Seemingly uncaring that their country is predicted to be hit harder than many others by a warmer climate, Saudi Arabia’s despots are yet to sign the Paris agreement, while dozens of others have actually ratified it. Instead, they argued this year that the goals enshrined by the agreement should be built on factors other than science.

Source: CAT

Source: CAT

Australia

Where to start? Under the leadership of the mercurial Malcolm Turnbull, formerly a climate hawk, Australia has continued 2016 where it ended 2015, an isolated and ridiculed pariah.

It continued to push for the economically unfeasible Carmichael coal mine, slashed funding for renewable energy research by A$1bn, opportunistically blamed renewable energy for causing a major blackout and called for coal power stations to be reopened.

Oh, and it appointed a man who once described the “moral case” for coal to be environment minister.

Source: CAT

Source: CAT

New Zealand

Elsewhere, the problem was less active backtracking and more a listless drifting.
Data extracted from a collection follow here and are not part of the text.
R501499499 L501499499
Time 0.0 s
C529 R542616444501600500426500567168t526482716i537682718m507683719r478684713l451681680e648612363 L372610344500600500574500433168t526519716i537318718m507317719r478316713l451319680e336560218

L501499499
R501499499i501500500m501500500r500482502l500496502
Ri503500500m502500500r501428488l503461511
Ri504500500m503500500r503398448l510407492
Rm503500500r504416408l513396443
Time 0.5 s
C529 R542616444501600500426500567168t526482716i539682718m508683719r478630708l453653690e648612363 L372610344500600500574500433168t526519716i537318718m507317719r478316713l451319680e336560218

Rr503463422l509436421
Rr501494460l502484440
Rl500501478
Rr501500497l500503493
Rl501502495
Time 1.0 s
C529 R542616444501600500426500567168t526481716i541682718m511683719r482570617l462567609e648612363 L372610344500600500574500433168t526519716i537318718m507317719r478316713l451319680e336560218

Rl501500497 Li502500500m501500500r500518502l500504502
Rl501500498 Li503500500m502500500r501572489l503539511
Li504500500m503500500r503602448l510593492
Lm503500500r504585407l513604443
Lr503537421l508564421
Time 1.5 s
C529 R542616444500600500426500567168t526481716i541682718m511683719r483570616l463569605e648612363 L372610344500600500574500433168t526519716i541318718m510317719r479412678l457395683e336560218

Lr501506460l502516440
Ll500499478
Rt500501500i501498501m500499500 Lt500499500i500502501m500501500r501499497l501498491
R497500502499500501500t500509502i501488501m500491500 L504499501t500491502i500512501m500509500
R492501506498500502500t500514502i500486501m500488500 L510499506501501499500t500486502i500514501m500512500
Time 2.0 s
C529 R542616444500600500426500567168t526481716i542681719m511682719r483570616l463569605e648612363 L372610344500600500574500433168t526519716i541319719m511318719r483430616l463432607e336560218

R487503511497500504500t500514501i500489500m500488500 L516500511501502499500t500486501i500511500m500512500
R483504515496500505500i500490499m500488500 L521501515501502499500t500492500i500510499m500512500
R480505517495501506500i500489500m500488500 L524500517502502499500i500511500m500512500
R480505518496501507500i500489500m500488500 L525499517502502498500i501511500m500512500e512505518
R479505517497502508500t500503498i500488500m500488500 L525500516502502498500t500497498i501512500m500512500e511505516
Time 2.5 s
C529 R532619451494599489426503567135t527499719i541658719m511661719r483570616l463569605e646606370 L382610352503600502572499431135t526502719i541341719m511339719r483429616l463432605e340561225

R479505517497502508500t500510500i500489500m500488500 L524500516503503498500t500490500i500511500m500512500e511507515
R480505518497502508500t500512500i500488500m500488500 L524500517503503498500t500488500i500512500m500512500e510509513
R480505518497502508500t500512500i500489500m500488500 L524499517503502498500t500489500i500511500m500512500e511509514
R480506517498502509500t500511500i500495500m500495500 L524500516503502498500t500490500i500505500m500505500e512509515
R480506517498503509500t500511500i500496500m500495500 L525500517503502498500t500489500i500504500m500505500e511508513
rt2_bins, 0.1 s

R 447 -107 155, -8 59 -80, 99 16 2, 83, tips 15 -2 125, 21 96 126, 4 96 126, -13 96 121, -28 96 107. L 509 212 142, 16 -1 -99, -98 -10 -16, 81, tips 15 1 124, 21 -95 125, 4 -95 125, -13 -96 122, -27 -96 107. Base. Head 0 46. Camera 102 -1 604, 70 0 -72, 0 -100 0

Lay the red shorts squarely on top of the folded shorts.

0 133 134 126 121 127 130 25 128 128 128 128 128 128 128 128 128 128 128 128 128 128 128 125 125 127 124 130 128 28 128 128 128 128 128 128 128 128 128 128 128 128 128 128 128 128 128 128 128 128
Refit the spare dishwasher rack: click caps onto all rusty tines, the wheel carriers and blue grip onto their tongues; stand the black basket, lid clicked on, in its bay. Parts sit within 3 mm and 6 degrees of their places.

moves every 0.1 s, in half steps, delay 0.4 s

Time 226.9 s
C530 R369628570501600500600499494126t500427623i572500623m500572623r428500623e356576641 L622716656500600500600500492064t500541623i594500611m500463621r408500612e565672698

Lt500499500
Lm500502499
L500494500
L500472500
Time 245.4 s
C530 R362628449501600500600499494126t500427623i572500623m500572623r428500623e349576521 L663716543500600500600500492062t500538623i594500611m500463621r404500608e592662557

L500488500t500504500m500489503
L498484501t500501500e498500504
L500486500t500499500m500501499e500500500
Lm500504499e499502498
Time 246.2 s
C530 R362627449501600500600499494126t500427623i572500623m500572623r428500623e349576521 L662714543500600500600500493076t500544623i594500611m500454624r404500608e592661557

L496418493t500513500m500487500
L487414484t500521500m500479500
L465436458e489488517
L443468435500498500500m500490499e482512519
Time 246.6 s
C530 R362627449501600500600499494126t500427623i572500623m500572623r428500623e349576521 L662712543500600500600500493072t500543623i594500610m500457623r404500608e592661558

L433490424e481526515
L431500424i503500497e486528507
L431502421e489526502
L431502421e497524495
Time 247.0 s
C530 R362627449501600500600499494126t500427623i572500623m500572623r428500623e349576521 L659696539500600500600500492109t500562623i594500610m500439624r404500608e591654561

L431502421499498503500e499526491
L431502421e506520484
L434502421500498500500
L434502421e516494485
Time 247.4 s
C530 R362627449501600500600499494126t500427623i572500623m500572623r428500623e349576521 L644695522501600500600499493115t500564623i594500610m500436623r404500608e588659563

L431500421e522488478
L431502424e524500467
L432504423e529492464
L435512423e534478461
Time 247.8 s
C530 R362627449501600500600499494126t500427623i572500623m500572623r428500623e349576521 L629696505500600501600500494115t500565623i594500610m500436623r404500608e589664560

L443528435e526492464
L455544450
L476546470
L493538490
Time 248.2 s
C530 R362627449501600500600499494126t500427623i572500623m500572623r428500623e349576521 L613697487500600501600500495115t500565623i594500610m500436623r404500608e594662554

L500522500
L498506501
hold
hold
Countries with question marks hanging over their policies failed to do anything about them.

In 2016, New Zealand’s romance with creative accounting continued apace, despite increasing scrutiny from civil society and its media.

The country plans to use carbon credits bought from Ukraine and Russia to meet its targets. Unfortunately those credits appear to be bogus.

Under plans developed last year, the government also wants to change its own rules on counting carbon in forests to make them simpler. The problem? They want to time the rule change so they get a huge windfall of carbon credits that have no real-world impact on emissions.

Note - Nepal could not be ranked as it has not indicated a specific emissions reduction target. Source: CAT

Source: CAT

Meanwhile, in Nepal…

In a year when most governments forgot that incrementalism involves more than one step, the Himalayan republic was a beacon.

Before Paris, countries submitted their intended nationally determined contributions (INDCs). These laid out the voluntary cuts in carbon each country would make. Now, as Paris enters into international law on Friday, countries have replaced their INDCs with NDCs – meaning it’s game time. Most countries NDCs were carbon copies of their Paris pledge.

But little Nepal, with its per capita GDP of $689, actually improved its ambition in 2016, adding new targets that signal its commitment to low-carbon development. By 2020 it aims to get 20% of its energy from renewable sources; increase its electric vehicle share, cut fossil fuel use in transport by 50% by the middle of the century and reduce deforestation.